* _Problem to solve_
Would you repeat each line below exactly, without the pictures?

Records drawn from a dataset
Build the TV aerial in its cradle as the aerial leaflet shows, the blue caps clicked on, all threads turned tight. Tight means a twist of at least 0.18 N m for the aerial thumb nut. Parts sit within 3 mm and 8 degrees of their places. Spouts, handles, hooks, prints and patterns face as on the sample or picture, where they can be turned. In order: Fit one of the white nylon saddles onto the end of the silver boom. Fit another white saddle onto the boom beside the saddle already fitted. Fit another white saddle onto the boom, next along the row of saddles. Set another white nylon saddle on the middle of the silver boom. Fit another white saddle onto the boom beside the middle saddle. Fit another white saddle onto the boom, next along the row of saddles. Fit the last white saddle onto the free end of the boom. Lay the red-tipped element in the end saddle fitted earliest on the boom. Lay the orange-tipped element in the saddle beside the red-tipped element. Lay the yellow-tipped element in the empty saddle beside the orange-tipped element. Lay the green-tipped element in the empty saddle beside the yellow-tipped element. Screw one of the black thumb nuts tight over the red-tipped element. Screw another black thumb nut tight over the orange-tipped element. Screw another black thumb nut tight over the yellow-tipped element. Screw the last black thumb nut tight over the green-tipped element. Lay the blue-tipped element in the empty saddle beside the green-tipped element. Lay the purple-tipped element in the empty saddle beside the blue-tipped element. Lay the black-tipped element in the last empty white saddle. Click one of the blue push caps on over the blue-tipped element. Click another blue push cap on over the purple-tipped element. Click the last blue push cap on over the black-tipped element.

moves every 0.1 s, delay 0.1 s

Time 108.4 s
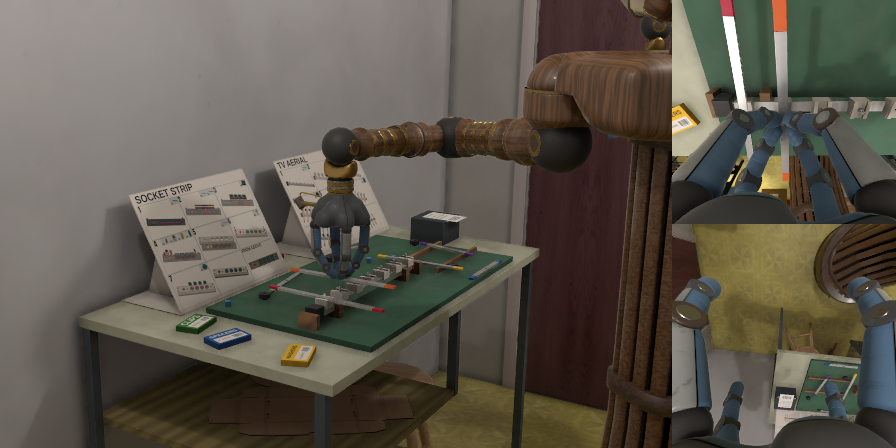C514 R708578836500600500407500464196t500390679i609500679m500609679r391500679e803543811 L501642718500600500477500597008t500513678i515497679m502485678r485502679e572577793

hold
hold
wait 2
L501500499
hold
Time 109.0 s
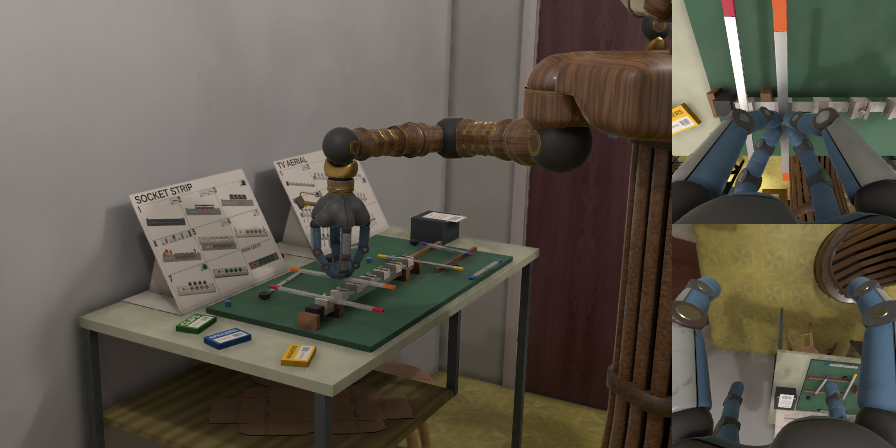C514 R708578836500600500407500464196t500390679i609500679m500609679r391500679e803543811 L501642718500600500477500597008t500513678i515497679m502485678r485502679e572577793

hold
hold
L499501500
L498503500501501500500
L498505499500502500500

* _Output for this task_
Build the TV aerial in its cradle as the aerial leaflet shows, the blue caps clicked on, all threads turned tight. Tight means a twist of at least 0.18 N m for the aerial thumb nut. Parts sit within 3 mm and 8 degrees of their places. Spouts, handles, hooks, prints and patterns face as on the sample or picture, where they can be turned. In order: Fit one of the white nylon saddles onto the end of the silver boom. Fit another white saddle onto the boom beside the saddle already fitted. Fit another white saddle onto the boom, next along the row of saddles. Set another white nylon saddle on the middle of the silver boom. Fit another white saddle onto the boom beside the middle saddle. Fit another white saddle onto the boom, next along the row of saddles. Fit the last white saddle onto the free end of the boom. Lay the red-tipped element in the end saddle fitted earliest on the boom. Lay the orange-tipped element in the saddle beside the red-tipped element. Lay the yellow-tipped element in the empty saddle beside the orange-tipped element. Lay the green-tipped element in the empty saddle beside the yellow-tipped element. Screw one of the black thumb nuts tight over the red-tipped element. Screw another black thumb nut tight over the orange-tipped element. Screw another black thumb nut tight over the yellow-tipped element. Screw the last black thumb nut tight over the green-tipped element. Lay the blue-tipped element in the empty saddle beside the green-tipped element. Lay the purple-tipped element in the empty saddle beside the blue-tipped element. Lay the black-tipped element in the last empty white saddle. Click one of the blue push caps on over the blue-tipped element. Click another blue push cap on over the purple-tipped element. Click the last blue push cap on over the black-tipped element.

moves every 0.1 s, delay 0.1 s

Time 108.4 s
C514 R708578836500600500407500464196t500390679i609500679m500609679r391500679e803543811 L501642718500600500477500597008t500513678i515497679m502485678r485502679e572577793

hold
hold
wait 2
L501500499
hold
Time 109.0 s
C514 R708578836500600500407500464196t500390679i609500679m500609679r391500679e803543811 L501642718500600500477500597008t500513678i515497679m502485678r485502679e572577793

hold
hold
L499501500
L498503500501501500500
L498505499500502500500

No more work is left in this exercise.